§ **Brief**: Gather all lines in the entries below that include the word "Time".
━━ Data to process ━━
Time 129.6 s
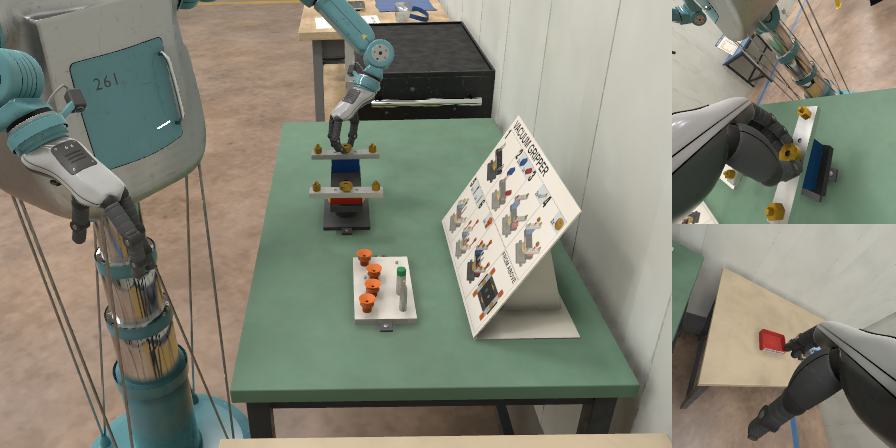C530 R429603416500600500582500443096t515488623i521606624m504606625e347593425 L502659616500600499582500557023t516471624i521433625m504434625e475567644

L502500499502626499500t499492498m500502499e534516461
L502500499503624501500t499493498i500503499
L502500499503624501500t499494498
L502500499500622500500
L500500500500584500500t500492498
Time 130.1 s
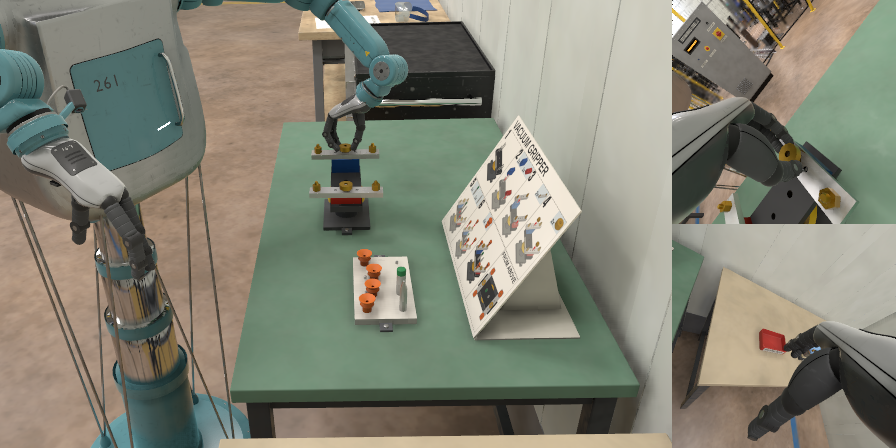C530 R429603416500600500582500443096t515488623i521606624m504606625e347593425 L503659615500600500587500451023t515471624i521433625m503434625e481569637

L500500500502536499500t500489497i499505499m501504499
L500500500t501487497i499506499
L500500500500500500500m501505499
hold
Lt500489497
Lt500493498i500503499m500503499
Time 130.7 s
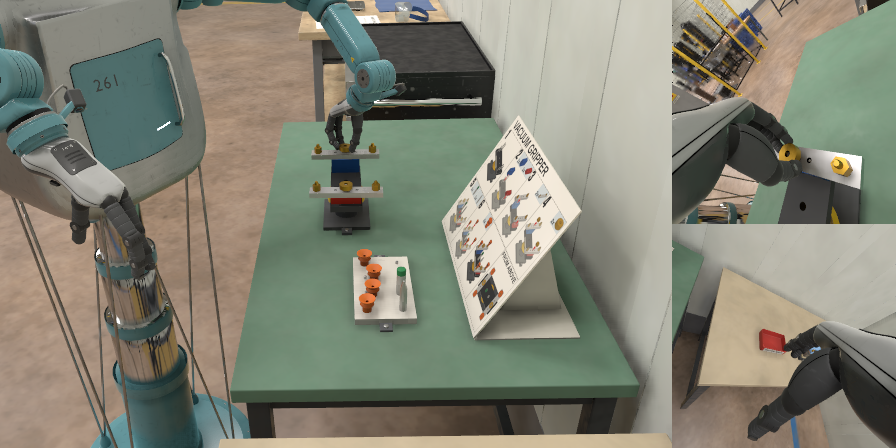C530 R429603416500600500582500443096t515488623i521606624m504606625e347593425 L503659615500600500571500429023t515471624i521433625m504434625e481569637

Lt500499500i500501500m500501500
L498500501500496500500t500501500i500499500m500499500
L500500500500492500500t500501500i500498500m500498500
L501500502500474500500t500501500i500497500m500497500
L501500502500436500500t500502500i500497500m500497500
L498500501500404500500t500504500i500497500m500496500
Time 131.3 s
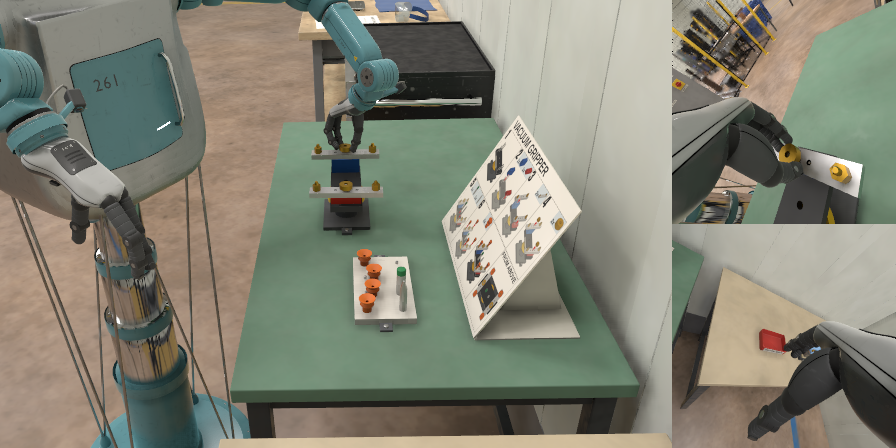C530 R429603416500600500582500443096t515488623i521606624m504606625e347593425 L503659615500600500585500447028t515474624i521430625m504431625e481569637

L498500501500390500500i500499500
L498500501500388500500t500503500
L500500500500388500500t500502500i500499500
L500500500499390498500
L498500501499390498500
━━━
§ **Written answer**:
Time 129.6 s
Time 130.1 s
Time 130.7 s
Time 131.3 s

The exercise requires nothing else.